Christopher Young Kim, known professionally as Young Mazino, is an American actor. He had his breakout role in the Netflix series Beef (2023), for which he was nominated for a Primetime Emmy Award. As of 2025, he stars in the HBO drama series The Last of Us as Jesse and he is set to star in the upcoming first-person shooter game Call of Duty: Modern Warfare 4 as Private Park Hyun Jun.

==Early life==
Christopher Young Kim was born in Maryland. He grew up in Silver Spring, Maryland, raised by Korean immigrant parents. He has two older sisters. His father immigrated to the United States from Korea at the age of 16. Mazino has a first-degree black belt in taekwondo.

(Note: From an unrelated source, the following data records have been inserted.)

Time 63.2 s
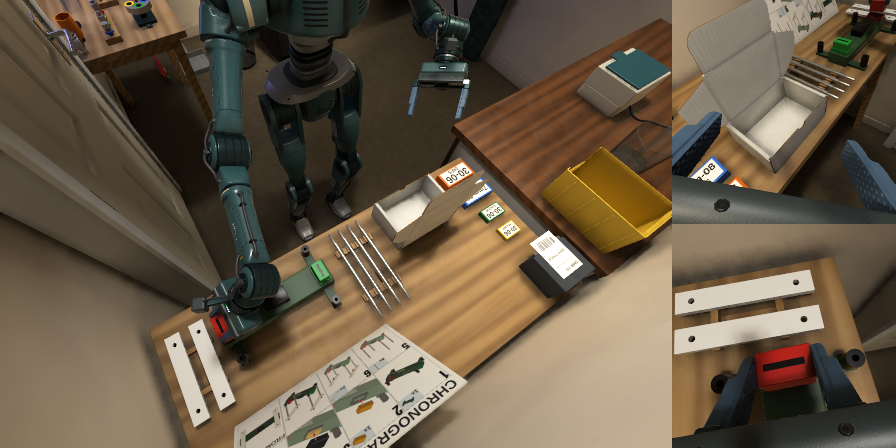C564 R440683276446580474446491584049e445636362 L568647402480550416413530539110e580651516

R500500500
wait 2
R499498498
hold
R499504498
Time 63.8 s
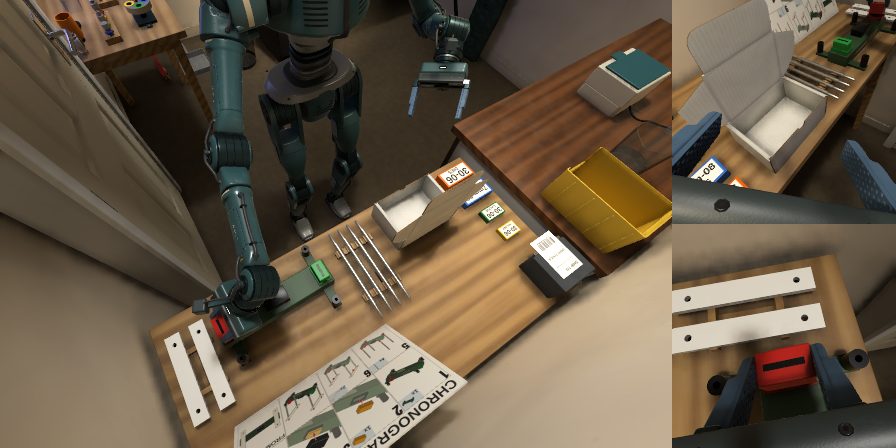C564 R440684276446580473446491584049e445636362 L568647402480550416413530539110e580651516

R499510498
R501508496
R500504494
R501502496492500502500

He attended the University of Maryland, Baltimore County. He dropped out and moved to New York City in 2014 to attend the Stella Adler Studio of Acting, where he trained for a year.

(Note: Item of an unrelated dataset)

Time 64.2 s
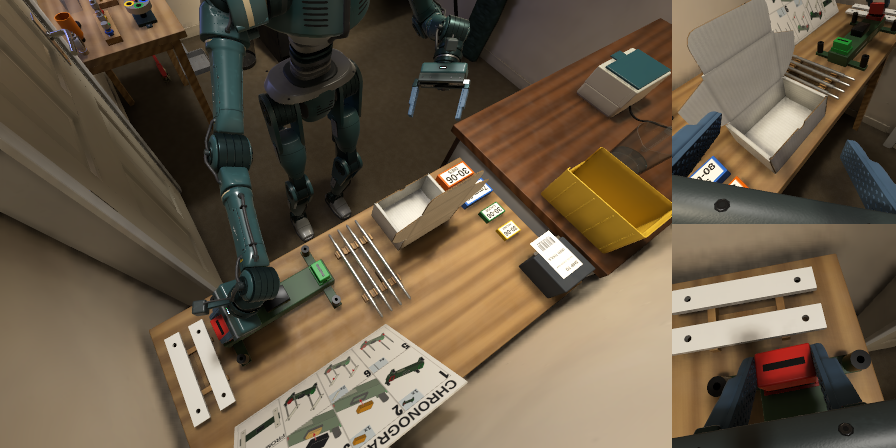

Prior to his breakout role in Beef, Mazino was senior business intelligence analyst at LVMH's Fresh for six years.

==Career==
Mazino chose the moniker "Young Mazino" as his stage name in 2018. The name is a combination of Mazino's Korean middle name and the name of a comic book character, Urek Mazino from Tower of God created by Korean manhwa artist S.I.U. Mazino explained that he decided to take a stage name because there were too many actors with his real surname when he was registering with the Screen Actors Guild in 2018.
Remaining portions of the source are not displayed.